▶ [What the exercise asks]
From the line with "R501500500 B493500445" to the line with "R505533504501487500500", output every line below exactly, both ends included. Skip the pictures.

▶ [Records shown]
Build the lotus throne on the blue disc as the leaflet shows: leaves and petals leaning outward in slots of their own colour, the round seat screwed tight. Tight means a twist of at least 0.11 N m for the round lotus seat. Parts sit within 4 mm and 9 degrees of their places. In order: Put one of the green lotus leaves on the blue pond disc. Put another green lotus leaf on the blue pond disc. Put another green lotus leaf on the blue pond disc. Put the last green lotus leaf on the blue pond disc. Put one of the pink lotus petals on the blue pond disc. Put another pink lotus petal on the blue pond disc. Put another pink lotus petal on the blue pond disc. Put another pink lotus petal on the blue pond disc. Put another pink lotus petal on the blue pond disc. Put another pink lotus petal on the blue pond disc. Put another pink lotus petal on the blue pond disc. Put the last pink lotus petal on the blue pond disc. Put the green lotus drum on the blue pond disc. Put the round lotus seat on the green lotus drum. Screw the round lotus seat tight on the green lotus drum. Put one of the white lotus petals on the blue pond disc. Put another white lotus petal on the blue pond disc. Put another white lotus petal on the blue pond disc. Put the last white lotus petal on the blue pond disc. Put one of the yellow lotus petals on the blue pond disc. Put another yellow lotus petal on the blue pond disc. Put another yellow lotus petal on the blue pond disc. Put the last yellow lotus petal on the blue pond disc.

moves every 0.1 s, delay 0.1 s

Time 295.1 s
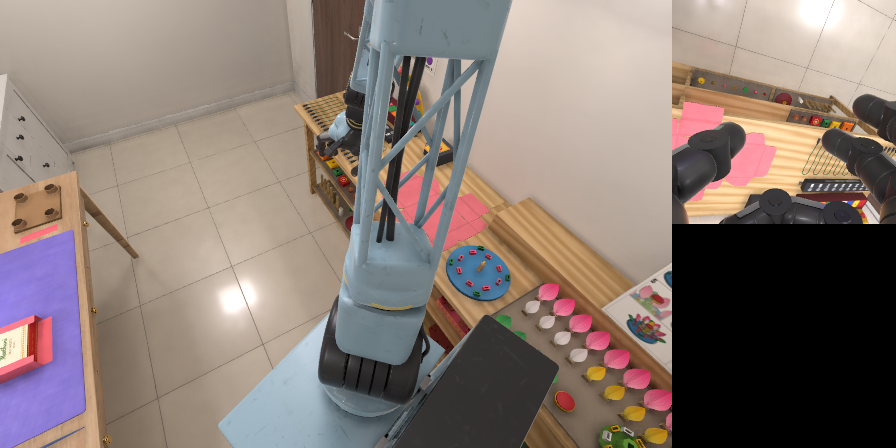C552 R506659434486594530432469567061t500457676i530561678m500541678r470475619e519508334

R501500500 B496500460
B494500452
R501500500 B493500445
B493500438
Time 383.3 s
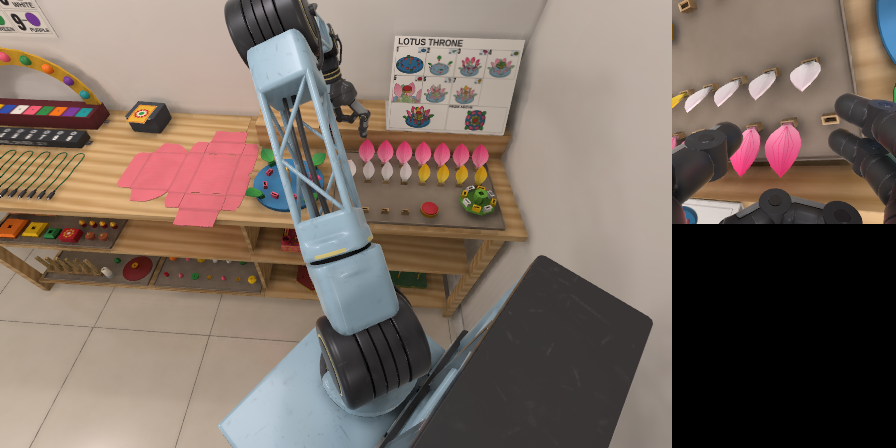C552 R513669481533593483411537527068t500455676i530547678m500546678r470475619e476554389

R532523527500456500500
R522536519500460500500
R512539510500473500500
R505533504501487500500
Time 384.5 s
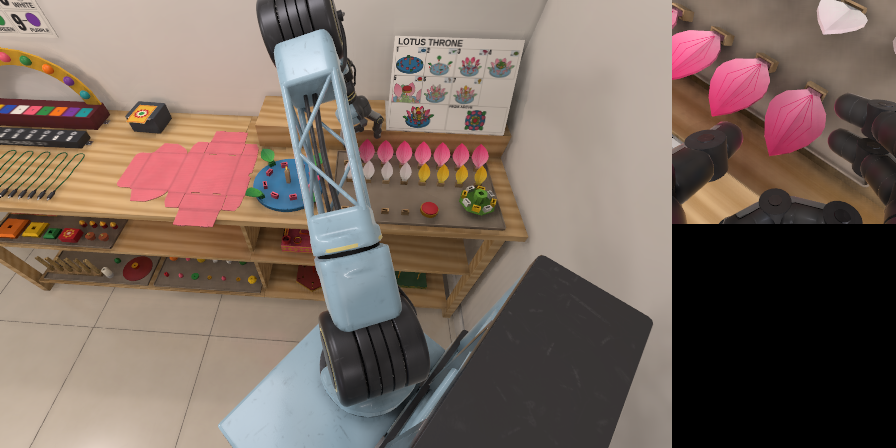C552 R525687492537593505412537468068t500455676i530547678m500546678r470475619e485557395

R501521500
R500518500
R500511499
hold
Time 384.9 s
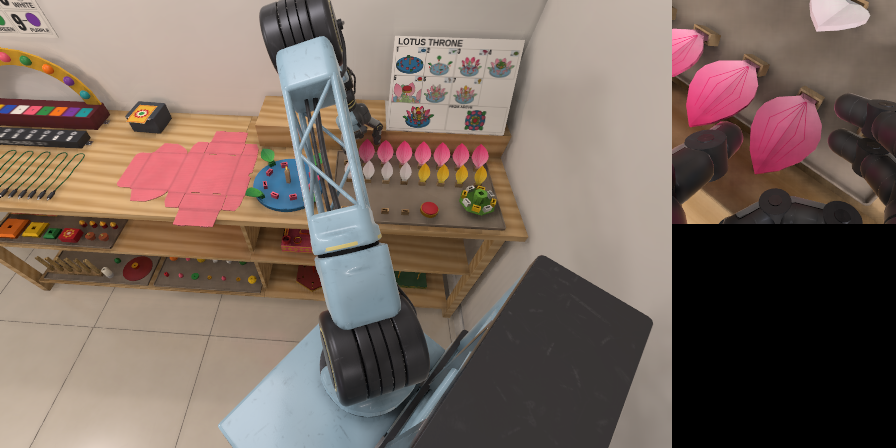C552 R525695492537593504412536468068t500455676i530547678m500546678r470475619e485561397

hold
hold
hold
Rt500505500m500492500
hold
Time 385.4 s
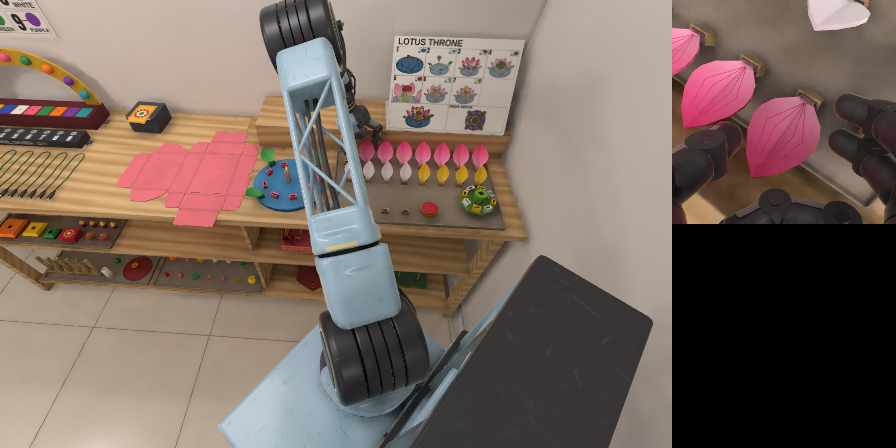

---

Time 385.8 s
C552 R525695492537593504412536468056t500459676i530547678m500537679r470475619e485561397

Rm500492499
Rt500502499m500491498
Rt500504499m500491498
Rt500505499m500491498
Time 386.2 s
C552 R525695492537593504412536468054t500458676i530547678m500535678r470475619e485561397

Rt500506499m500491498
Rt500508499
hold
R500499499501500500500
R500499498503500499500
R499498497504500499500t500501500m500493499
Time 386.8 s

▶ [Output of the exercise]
R501500500 B493500445
B493500438
Time 383.3 s
C552 R513669481533593483411537527068t500455676i530547678m500546678r470475619e476554389

R532523527500456500500
R522536519500460500500
R512539510500473500500
R505533504501487500500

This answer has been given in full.